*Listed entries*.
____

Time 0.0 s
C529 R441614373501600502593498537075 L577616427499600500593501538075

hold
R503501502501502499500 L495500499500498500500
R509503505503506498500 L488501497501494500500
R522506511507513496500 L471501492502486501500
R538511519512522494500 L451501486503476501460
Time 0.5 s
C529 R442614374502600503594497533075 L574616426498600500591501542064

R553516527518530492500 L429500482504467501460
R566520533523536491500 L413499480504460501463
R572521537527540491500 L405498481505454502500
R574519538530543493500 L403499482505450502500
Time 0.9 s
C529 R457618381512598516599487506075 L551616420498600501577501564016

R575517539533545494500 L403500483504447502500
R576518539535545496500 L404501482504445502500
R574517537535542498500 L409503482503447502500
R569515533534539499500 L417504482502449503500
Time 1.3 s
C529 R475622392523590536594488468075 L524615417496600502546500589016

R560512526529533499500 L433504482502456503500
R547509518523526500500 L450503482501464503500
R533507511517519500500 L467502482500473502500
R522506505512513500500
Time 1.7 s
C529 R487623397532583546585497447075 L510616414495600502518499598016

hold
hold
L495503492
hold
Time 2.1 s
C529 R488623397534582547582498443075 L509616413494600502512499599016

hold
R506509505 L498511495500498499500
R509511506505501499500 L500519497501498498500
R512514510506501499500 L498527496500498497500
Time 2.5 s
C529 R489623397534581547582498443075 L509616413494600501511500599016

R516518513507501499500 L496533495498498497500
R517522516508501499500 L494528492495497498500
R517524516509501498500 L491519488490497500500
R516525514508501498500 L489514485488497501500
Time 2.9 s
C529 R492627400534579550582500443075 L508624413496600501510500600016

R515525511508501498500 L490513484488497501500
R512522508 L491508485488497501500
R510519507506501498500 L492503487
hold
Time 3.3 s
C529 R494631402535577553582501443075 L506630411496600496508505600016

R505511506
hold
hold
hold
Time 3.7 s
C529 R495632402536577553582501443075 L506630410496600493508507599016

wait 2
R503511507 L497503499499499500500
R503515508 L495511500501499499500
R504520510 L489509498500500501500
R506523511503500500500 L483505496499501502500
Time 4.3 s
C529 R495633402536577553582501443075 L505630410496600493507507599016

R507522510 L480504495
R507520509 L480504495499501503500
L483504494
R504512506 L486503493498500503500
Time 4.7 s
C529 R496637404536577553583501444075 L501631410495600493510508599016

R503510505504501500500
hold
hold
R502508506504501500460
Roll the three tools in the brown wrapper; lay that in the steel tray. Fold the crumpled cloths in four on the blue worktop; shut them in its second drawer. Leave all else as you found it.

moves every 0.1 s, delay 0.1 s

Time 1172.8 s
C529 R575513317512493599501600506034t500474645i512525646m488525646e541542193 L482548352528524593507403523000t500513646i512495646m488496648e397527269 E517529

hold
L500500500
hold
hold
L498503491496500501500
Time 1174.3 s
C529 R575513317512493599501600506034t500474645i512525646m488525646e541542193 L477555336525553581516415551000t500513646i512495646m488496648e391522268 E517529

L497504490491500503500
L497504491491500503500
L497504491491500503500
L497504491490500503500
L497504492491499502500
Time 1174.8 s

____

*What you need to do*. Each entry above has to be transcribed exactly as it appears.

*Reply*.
Time 0.0 s
C529 R441614373501600502593498537075 L577616427499600500593501538075

hold
R503501502501502499500 L495500499500498500500
R509503505503506498500 L488501497501494500500
R522506511507513496500 L471501492502486501500
R538511519512522494500 L451501486503476501460
Time 0.5 s
C529 R442614374502600503594497533075 L574616426498600500591501542064

R553516527518530492500 L429500482504467501460
R566520533523536491500 L413499480504460501463
R572521537527540491500 L405498481505454502500
R574519538530543493500 L403499482505450502500
Time 0.9 s
C529 R457618381512598516599487506075 L551616420498600501577501564016

R575517539533545494500 L403500483504447502500
R576518539535545496500 L404501482504445502500
R574517537535542498500 L409503482503447502500
R569515533534539499500 L417504482502449503500
Time 1.3 s
C529 R475622392523590536594488468075 L524615417496600502546500589016

R560512526529533499500 L433504482502456503500
R547509518523526500500 L450503482501464503500
R533507511517519500500 L467502482500473502500
R522506505512513500500
Time 1.7 s
C529 R487623397532583546585497447075 L510616414495600502518499598016

hold
hold
L495503492
hold
Time 2.1 s
C529 R488623397534582547582498443075 L509616413494600502512499599016

hold
R506509505 L498511495500498499500
R509511506505501499500 L500519497501498498500
R512514510506501499500 L498527496500498497500
Time 2.5 s
C529 R489623397534581547582498443075 L509616413494600501511500599016

R516518513507501499500 L496533495498498497500
R517522516508501499500 L494528492495497498500
R517524516509501498500 L491519488490497500500
R516525514508501498500 L489514485488497501500
Time 2.9 s
C529 R492627400534579550582500443075 L508624413496600501510500600016

R515525511508501498500 L490513484488497501500
R512522508 L491508485488497501500
R510519507506501498500 L492503487
hold
Time 3.3 s
C529 R494631402535577553582501443075 L506630411496600496508505600016

R505511506
hold
hold
hold
Time 3.7 s
C529 R495632402536577553582501443075 L506630410496600493508507599016

wait 2
R503511507 L497503499499499500500
R503515508 L495511500501499499500
R504520510 L489509498500500501500
R506523511503500500500 L483505496499501502500
Time 4.3 s
C529 R495633402536577553582501443075 L505630410496600493507507599016

R507522510 L480504495
R507520509 L480504495499501503500
L483504494
R504512506 L486503493498500503500
Time 4.7 s
C529 R496637404536577553583501444075 L501631410495600493510508599016

R503510505504501500500
hold
hold
R502508506504501500460
Roll the three tools in the brown wrapper; lay that in the steel tray. Fold the crumpled cloths in four on the blue worktop; shut them in its second drawer. Leave all else as you found it.

moves every 0.1 s, delay 0.1 s

Time 1172.8 s
C529 R575513317512493599501600506034t500474645i512525646m488525646e541542193 L482548352528524593507403523000t500513646i512495646m488496648e397527269 E517529

hold
L500500500
hold
hold
L498503491496500501500
Time 1174.3 s
C529 R575513317512493599501600506034t500474645i512525646m488525646e541542193 L477555336525553581516415551000t500513646i512495646m488496648e391522268 E517529

L497504490491500503500
L497504491491500503500
L497504491491500503500
L497504491490500503500
L497504492491499502500
Time 1174.8 s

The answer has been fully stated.